Examples of Artificial Perceptions in Optical Character Recognition and Iris Recognition

This paper assumes the hypothesis that human learning is perception based, and consequently, the learning process and perceptions should not be represented and investigated independently or modeled in different simulation spaces. In order to keep the analogy between the artificial and human learning, the former is assumed here as being based on the artificial perception. Hence, instead of choosing to apply or develop a Computational Theory of (human) Perceptions, we choose to mirror the human perceptions in a numeric (computational) space as artificial perceptions and to analyze the interdependence between artificial learning and artificial perception in the same numeric space, using one of the simplest tools of Artificial Intelligence and Soft Computing, namely the perceptrons. As practical applications, we choose to work around two examples: Optical Character Recognition and Iris Recognition. In both cases a simple Turing test shows that artificial perceptions of the difference between two characters and between two irides are fuzzy, whereas the corresponding human perceptions are, in fact, crisp.

💡 Research Summary

The paper begins by positing that human learning is fundamentally perception‑driven, and therefore any computational model of learning should not treat perception as a separate, abstract component but should embed it directly in the same numerical space where learning occurs. To keep the analogy between artificial and human learning, the authors introduce the notion of “artificial perception” – a numeric representation of human perception – and investigate how artificial learning and artificial perception interact when they are modeled together. They deliberately avoid developing a separate computational theory of human perception; instead, they mirror human perceptual judgments in a numeric domain and study the resulting behavior using one of the simplest AI tools: the perceptron.
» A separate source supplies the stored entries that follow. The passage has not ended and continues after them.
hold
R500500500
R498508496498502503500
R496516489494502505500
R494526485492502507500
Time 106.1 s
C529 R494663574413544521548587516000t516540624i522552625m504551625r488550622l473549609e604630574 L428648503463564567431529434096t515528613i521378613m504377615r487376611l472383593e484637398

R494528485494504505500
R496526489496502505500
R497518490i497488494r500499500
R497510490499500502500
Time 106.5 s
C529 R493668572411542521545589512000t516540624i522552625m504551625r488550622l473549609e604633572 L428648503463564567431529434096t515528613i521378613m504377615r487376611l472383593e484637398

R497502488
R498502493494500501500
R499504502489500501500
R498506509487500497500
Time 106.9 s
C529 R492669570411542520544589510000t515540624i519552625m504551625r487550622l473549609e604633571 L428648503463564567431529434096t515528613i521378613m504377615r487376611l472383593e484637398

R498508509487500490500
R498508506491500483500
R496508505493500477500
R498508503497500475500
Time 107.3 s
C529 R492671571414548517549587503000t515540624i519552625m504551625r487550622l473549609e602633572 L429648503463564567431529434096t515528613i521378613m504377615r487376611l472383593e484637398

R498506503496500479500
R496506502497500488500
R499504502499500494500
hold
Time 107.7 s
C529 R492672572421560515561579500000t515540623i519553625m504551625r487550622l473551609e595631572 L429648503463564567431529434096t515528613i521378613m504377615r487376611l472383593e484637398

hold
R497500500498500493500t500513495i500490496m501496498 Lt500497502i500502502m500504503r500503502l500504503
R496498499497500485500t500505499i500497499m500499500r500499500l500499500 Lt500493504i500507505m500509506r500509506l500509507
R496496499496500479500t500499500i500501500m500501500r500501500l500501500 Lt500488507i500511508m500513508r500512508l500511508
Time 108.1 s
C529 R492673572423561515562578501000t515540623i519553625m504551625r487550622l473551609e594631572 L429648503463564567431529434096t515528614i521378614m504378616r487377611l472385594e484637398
Two practical domains are selected to illustrate the approach: Optical Character Recognition (OCR) and iris recognition. In each case, a simple Turing‑style test is performed: human participants are asked to decide whether two characters (or two irises) are the same or different, while a single‑layer perceptron is trained on the same pairs and asked to produce a decision. Human subjects produce crisp, binary judgments with virtually no ambiguity. The perceptron, however, yields a continuous activation value (the dot product of the weight vector and the input vector). When a threshold is imposed to force a binary output, the activation values near the threshold fluctuate considerably, resulting in fuzzy, uncertain decisions. This discrepancy is highlighted as the central finding: artificial perceptions generated by a linear perceptron are inherently fuzzy, whereas human perceptions are crisp.

The authors attribute this difference to the linear separability limitation of a single perceptron. Human perception integrates high‑dimensional features through highly nonlinear neural processing, effectively collapsing complex sensory data into a decisive, binary outcome. A perceptron lacks this nonlinear integration; it can only form a hyperplane that separates data in a linear fashion. Consequently, when the data points lie close to the decision boundary – a common situation in OCR (e.g., similar handwritten letters) and iris matching (e.g., irides with minor variations) – the perceptron’s output is ambiguous, whereas the human visual system still makes a confident call.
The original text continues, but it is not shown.